SATISFACTION AND DISCHARGE OF INDENTURE

         The Indenture will be discharged with respect to the Collateral
securing the Bonds of a Series upon the delivery to the Indenture Trustee for
cancellation of all of the Bonds of such Series or, with certain limitations,
upon deposit with the Indenture Trustee of funds sufficient for the payment in
full of all of the Bonds of such Series. (Indenture, Section 4.1)

THE INDENTURE TRUSTEE

         The Indenture Trustee for each Series of Bonds will be specified in
the respective Prospectus Supplement. Pursuant to the TIA, the Trustee may have
a "conflicting interest" if any Event of Default occurs with respect to one or
more Classes of Special Allocation Bonds issued under the Indenture or if any
Event of Default occurs with respect to a Series of Bonds that comprises
Classes of Senior Bonds and Classes of Junior Bonds. In such event, the Trustee
may be required to resign its trusteeship with respect to one or more Classes
of such Special Allocation Bonds, Senior Bonds or Junior Bonds and a successor
Trustee would be appointed for such Classes.

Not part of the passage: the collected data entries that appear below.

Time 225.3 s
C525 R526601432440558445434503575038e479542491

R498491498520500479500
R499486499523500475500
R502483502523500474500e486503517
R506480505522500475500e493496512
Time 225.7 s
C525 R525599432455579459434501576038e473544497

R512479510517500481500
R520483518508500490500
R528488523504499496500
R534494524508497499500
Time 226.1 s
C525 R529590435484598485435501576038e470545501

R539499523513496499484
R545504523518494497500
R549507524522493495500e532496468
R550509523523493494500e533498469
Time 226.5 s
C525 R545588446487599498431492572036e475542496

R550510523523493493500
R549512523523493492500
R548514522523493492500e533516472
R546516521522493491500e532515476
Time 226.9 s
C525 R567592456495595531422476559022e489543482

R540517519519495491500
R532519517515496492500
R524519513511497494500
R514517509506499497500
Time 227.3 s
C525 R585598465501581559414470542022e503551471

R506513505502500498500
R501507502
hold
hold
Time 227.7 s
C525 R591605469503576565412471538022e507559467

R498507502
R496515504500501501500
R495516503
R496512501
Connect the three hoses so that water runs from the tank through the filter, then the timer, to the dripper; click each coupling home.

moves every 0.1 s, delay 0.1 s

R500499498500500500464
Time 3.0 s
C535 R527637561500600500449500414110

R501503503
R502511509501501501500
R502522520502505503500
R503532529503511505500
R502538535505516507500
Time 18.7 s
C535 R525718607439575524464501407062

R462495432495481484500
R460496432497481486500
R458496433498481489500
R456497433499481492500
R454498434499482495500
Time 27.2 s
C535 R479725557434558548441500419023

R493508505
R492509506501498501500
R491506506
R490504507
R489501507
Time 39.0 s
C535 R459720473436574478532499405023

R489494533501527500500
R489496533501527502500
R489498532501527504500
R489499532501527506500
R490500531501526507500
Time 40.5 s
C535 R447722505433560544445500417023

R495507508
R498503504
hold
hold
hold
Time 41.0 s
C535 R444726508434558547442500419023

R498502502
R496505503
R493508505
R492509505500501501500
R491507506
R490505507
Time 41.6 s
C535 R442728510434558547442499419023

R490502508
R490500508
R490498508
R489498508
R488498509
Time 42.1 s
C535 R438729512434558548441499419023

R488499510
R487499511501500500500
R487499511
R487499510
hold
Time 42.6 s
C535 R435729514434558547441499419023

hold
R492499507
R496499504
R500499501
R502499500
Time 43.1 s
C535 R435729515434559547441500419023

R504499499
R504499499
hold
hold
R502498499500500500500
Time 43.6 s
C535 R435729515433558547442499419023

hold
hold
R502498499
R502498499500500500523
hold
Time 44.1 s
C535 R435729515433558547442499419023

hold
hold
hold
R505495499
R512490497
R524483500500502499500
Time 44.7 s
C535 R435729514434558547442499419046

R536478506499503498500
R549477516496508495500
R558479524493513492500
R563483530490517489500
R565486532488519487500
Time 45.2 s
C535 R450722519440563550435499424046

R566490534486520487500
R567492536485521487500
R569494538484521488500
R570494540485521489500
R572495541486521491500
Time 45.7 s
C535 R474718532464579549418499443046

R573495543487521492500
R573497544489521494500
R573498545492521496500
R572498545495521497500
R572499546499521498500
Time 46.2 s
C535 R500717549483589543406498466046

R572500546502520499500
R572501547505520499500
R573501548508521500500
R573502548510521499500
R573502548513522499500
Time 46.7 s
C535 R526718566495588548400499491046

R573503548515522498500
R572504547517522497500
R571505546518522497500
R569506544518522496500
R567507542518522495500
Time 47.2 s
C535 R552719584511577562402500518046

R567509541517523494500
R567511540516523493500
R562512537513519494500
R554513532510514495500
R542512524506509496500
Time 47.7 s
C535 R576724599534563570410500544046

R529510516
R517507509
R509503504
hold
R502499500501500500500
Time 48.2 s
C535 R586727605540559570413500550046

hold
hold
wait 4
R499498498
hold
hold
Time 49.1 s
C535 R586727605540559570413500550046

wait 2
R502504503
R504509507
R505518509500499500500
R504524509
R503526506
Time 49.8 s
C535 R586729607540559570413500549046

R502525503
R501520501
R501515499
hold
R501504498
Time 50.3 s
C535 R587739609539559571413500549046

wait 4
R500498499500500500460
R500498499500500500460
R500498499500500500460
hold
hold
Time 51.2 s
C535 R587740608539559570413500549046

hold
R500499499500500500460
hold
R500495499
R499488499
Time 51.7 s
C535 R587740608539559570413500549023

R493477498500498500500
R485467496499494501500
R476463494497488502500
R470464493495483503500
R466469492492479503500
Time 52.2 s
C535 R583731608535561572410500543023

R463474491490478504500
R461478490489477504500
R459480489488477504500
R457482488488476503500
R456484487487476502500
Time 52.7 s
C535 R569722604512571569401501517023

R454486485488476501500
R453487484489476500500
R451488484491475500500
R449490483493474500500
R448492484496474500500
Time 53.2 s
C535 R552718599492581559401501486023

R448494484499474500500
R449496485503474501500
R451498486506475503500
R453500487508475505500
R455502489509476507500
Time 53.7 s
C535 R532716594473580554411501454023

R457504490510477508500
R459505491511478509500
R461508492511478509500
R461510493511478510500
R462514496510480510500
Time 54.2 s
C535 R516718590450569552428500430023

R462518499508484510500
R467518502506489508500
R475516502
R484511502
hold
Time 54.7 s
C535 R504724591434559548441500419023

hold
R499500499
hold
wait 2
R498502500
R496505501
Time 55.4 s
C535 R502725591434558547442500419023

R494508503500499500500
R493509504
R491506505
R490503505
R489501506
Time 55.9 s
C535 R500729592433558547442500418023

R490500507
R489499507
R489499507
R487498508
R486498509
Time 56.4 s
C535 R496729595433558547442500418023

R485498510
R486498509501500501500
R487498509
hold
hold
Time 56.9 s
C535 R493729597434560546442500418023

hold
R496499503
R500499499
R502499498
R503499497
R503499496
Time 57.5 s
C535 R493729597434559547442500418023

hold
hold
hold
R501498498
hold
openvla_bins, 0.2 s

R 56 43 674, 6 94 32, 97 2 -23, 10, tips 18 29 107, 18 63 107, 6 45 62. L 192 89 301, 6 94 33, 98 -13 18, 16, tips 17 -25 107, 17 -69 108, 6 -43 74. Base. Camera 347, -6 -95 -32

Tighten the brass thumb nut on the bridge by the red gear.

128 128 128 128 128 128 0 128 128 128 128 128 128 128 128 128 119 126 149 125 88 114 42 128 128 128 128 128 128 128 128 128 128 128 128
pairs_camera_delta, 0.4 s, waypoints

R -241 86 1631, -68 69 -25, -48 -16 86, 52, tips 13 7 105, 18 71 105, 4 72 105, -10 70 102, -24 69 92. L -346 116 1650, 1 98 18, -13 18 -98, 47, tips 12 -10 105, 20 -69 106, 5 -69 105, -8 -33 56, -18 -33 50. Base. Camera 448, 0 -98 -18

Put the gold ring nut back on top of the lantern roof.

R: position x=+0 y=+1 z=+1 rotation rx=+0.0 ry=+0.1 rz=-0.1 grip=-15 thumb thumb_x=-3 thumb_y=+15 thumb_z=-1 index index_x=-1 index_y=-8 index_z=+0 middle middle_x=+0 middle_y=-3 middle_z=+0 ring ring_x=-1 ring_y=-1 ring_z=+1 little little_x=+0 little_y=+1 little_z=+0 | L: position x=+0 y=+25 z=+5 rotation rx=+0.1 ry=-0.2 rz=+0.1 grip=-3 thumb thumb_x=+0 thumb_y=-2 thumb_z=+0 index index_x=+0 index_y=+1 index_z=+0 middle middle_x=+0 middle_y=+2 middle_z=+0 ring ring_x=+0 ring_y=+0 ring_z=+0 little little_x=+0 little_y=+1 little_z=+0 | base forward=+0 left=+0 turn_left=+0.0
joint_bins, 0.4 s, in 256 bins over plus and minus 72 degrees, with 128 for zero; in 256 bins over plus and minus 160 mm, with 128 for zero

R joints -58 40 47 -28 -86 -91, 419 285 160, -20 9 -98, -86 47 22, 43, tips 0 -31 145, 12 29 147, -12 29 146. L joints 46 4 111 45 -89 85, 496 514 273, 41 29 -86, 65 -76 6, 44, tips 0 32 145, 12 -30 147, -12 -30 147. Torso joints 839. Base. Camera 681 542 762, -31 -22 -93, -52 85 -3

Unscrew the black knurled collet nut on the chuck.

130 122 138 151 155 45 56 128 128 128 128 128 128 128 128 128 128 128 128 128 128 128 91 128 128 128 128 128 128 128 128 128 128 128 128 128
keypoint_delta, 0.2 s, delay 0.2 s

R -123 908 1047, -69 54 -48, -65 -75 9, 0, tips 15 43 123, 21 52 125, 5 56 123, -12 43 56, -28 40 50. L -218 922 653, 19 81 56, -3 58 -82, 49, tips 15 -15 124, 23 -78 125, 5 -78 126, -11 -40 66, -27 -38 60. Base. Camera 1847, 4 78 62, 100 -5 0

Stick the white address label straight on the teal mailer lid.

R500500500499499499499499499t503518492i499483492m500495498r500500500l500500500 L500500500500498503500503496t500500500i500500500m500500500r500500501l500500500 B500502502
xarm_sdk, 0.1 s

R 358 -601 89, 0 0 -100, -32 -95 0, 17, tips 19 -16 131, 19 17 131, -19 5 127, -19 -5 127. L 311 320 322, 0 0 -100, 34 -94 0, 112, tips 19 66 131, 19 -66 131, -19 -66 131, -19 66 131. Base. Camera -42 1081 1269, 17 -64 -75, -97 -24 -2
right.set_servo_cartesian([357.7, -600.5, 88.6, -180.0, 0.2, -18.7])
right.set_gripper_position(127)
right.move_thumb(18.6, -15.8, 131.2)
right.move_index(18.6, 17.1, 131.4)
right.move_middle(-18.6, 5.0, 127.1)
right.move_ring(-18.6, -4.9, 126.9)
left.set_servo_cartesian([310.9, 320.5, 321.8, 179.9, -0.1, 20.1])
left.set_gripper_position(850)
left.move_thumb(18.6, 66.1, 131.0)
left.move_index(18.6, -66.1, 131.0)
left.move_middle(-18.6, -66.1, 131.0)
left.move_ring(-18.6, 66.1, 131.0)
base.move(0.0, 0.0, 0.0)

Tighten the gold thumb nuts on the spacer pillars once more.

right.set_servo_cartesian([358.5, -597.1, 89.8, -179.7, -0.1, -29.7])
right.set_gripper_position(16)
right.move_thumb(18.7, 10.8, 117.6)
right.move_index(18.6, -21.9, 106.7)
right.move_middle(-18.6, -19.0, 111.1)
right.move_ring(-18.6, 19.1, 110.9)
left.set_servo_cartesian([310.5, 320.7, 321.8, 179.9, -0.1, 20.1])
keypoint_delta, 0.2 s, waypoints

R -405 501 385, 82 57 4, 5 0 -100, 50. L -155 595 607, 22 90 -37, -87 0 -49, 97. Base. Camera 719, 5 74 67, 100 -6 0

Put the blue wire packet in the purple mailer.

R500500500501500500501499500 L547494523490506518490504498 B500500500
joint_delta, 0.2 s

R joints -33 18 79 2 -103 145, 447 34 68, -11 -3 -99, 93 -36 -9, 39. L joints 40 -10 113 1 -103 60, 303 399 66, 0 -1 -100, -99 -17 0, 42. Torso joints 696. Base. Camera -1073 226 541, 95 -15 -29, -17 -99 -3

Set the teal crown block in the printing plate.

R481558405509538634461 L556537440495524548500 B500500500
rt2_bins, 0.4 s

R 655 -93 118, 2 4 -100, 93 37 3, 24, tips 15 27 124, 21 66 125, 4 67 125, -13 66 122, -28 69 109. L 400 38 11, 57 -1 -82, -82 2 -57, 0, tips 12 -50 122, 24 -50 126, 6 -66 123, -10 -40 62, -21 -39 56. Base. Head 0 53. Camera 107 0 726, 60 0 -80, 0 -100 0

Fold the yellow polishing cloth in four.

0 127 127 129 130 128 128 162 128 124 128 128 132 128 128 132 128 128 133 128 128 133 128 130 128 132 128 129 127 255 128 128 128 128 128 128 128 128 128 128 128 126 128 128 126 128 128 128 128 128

                                     -56-


<PAGE>   168

REPORTS BY INDENTURE TRUSTEE TO BONDHOLDERS

         On each Principal Payment Date or Special Redemption Date in respect
of a Series, the Indenture Trustee for such Series will send a report to each
Bondholder setting forth the respective amounts of such payment representing
interest and principal and the remaining actual outstanding principal amount of
an Individual Bond of each Class, the Imputed Principal Balance (as defined in
the related Indenture) of any Individual Bond that is a Senior Bond or Junior
Bond, and the aggregate principal amount of the Bonds of each relevant Class in
the case of holders of Bonds on which payments of interest only are then being
made or in the case of a Class of Bonds on which principal payments are applied
by lot rather than pro rata, after giving effect to the payments made on such
Principal Payment Date or Special Redemption Date. (Indenture, Section 8.7)

LIMITATION ON SUITS

         No holder of a Bond of any Series will have any right to institute any
Proceedings with respect to the Indenture unless (1) such holder has previously
given written notice to the Indenture Trustee for such Series of a continuing
Event of Default with respect to such Series; (2) the holders of at least 25%
in principal amount of the Bonds of such Series then outstanding (or in the
case of a Series comprising Classes of Senior Bonds and Junior Bonds (a) all of
the holders of the Classes of Senior Bonds of such Series having Imputed
Principal Balances greater than zero or (b) in the event that no Class of
Senior Bonds of such Series has an Imputed Principal Balance greater than zero,
the holders of the Highest Priority Junior Class of such Series representing
not less than 66 2/3% of the principal amount of such Class) shall have made
written request to the Indenture Trustee to institute Proceedings in respect of
such Event of Default in its own name as Indenture Trustee; (3) such holders
have offered to the Indenture Trustee reasonable indemnity satisfactory to it
against the costs, expenses and liabilities to be incurred in compliance with
such request; (4) for 60 days after its receipt of such notice, request and
offer of indemnity the Indenture Trustee has failed to institute any such
Proceedings; and (5) no direction inconsistent with such written request has
been given to the Indenture Trustee during such 60-day period by the holders of
at least 50% in principal amount of the Bonds of such Series then outstanding
(or in the case of a Series comprising Classes of Senior Bonds and Junior Bonds
(a) any holder of a Class of Senior Bonds of such Series having Imputed
Principal Balances greater than zero or (b) in the event that no Class of
Senior Bonds of such Series has an Imputed Principal Balance greater than zero,
any holder of the Highest Priority Junior Class of such Series representing not
less than 66 2/3% of the principal amount of such Class). (Indenture, Section
5.9)

         Notwithstanding any other provision of the Indenture, the Indenture
incorporates Section 316(b) of the TIA which provides that the right of any
holder of a Bond to receive payment of the principal of and interest on such
Bond, on or after the respective due dates expressed in such Bond, or to
institute suit for the enforcement of any such payment on or after such
respective dates, shall not be impaired or affected without the consent of such
holder, except as to a postponement of an interest payment consented to as
provided in Section 316(a)(2) of the TIA, and except that such indenture may
contain provisions limiting or denying the right of any such holder to
institute any such suit, if and to the extent that the institution or
prosecution thereof or the entry or judgment therein would, under applicable
law, result in the surrender, impairment, waiver, or loss of the lien of such
indenture upon any property subject to such lien. (Indenture, Section 5.20)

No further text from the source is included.